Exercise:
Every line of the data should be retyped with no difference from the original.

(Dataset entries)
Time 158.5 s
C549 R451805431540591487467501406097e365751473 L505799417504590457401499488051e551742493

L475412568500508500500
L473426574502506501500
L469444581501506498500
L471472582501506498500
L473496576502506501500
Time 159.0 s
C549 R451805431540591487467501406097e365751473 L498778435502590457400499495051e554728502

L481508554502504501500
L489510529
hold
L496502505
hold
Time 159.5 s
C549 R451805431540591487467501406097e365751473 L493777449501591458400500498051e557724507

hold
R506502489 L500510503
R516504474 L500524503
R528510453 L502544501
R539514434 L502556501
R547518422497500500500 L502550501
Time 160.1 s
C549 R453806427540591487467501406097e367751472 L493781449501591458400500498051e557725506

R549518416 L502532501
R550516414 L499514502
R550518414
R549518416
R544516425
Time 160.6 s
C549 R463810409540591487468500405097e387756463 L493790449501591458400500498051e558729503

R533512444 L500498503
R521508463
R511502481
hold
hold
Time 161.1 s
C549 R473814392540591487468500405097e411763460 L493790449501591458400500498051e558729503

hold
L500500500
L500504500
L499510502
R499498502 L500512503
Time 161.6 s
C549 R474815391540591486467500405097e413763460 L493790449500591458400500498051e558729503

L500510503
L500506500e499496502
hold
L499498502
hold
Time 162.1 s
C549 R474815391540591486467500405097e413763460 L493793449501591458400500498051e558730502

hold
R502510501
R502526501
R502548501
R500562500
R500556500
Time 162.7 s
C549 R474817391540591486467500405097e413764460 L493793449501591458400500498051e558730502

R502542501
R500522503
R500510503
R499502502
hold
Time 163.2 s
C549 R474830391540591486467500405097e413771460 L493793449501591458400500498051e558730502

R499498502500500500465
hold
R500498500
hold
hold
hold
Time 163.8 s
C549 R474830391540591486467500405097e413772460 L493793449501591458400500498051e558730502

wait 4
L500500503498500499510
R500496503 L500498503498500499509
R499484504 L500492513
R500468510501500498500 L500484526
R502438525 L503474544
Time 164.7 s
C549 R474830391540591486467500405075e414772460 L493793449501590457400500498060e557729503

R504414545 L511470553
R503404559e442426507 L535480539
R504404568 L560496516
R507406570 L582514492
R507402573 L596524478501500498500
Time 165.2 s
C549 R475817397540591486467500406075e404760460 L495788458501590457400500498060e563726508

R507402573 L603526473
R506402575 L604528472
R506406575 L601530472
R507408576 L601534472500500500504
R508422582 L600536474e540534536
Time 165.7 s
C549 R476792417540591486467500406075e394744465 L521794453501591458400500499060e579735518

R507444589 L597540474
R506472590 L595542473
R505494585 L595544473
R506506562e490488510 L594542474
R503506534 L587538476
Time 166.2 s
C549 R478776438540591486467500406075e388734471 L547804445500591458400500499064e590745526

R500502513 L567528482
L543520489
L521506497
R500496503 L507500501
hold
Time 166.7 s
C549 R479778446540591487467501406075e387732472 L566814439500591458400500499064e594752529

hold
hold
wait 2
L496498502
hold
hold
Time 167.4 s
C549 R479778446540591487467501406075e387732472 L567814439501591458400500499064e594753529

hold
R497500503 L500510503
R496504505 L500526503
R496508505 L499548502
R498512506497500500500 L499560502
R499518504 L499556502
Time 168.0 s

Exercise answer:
Time 158.5 s
C549 R451805431540591487467501406097e365751473 L505799417504590457401499488051e551742493

L475412568500508500500
L473426574502506501500
L469444581501506498500
L471472582501506498500
L473496576502506501500
Time 159.0 s
C549 R451805431540591487467501406097e365751473 L498778435502590457400499495051e554728502

L481508554502504501500
L489510529
hold
L496502505
hold
Time 159.5 s
C549 R451805431540591487467501406097e365751473 L493777449501591458400500498051e557724507

hold
R506502489 L500510503
R516504474 L500524503
R528510453 L502544501
R539514434 L502556501
R547518422497500500500 L502550501
Time 160.1 s
C549 R453806427540591487467501406097e367751472 L493781449501591458400500498051e557725506

R549518416 L502532501
R550516414 L499514502
R550518414
R549518416
R544516425
Time 160.6 s
C549 R463810409540591487468500405097e387756463 L493790449501591458400500498051e558729503

R533512444 L500498503
R521508463
R511502481
hold
hold
Time 161.1 s
C549 R473814392540591487468500405097e411763460 L493790449501591458400500498051e558729503

hold
L500500500
L500504500
L499510502
R499498502 L500512503
Time 161.6 s
C549 R474815391540591486467500405097e413763460 L493790449500591458400500498051e558729503

L500510503
L500506500e499496502
hold
L499498502
hold
Time 162.1 s
C549 R474815391540591486467500405097e413763460 L493793449501591458400500498051e558730502

hold
R502510501
R502526501
R502548501
R500562500
R500556500
Time 162.7 s
C549 R474817391540591486467500405097e413764460 L493793449501591458400500498051e558730502

R502542501
R500522503
R500510503
R499502502
hold
Time 163.2 s
C549 R474830391540591486467500405097e413771460 L493793449501591458400500498051e558730502

R499498502500500500465
hold
R500498500
hold
hold
hold
Time 163.8 s
C549 R474830391540591486467500405097e413772460 L493793449501591458400500498051e558730502

wait 4
L500500503498500499510
R500496503 L500498503498500499509
R499484504 L500492513
R500468510501500498500 L500484526
R502438525 L503474544
Time 164.7 s
C549 R474830391540591486467500405075e414772460 L493793449501590457400500498060e557729503

R504414545 L511470553
R503404559e442426507 L535480539
R504404568 L560496516
R507406570 L582514492
R507402573 L596524478501500498500
Time 165.2 s
C549 R475817397540591486467500406075e404760460 L495788458501590457400500498060e563726508

R507402573 L603526473
R506402575 L604528472
R506406575 L601530472
R507408576 L601534472500500500504
R508422582 L600536474e540534536
Time 165.7 s
C549 R476792417540591486467500406075e394744465 L521794453501591458400500499060e579735518

R507444589 L597540474
R506472590 L595542473
R505494585 L595544473
R506506562e490488510 L594542474
R503506534 L587538476
Time 166.2 s
C549 R478776438540591486467500406075e388734471 L547804445500591458400500499064e590745526

R500502513 L567528482
L543520489
L521506497
R500496503 L507500501
hold
Time 166.7 s
C549 R479778446540591487467501406075e387732472 L566814439500591458400500499064e594752529

hold
hold
wait 2
L496498502
hold
hold
Time 167.4 s
C549 R479778446540591487467501406075e387732472 L567814439501591458400500499064e594753529

hold
R497500503 L500510503
R496504505 L500526503
R496508505 L499548502
R498512506497500500500 L499560502
R499518504 L499556502
Time 168.0 s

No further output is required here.